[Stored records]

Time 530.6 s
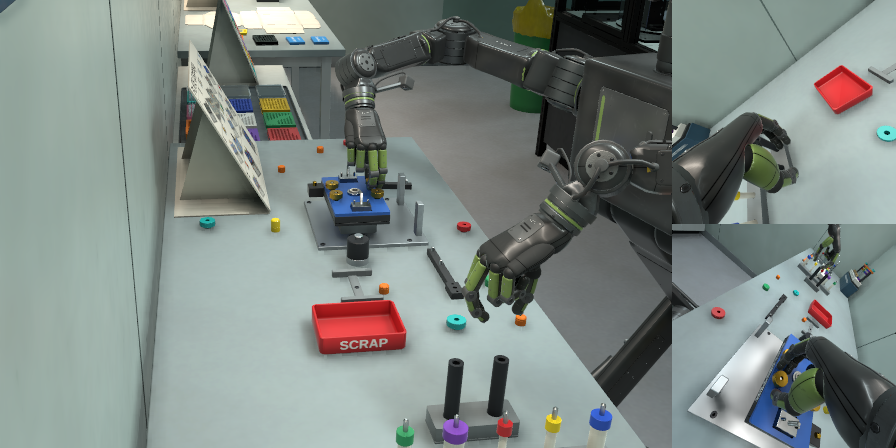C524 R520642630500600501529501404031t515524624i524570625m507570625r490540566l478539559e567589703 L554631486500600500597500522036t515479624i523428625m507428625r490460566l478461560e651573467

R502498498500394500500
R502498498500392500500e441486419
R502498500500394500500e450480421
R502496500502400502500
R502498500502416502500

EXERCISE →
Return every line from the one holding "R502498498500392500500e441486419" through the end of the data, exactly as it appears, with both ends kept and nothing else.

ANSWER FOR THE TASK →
R502498498500392500500e441486419
R502498500500394500500e450480421
R502496500502400502500
R502498500502416502500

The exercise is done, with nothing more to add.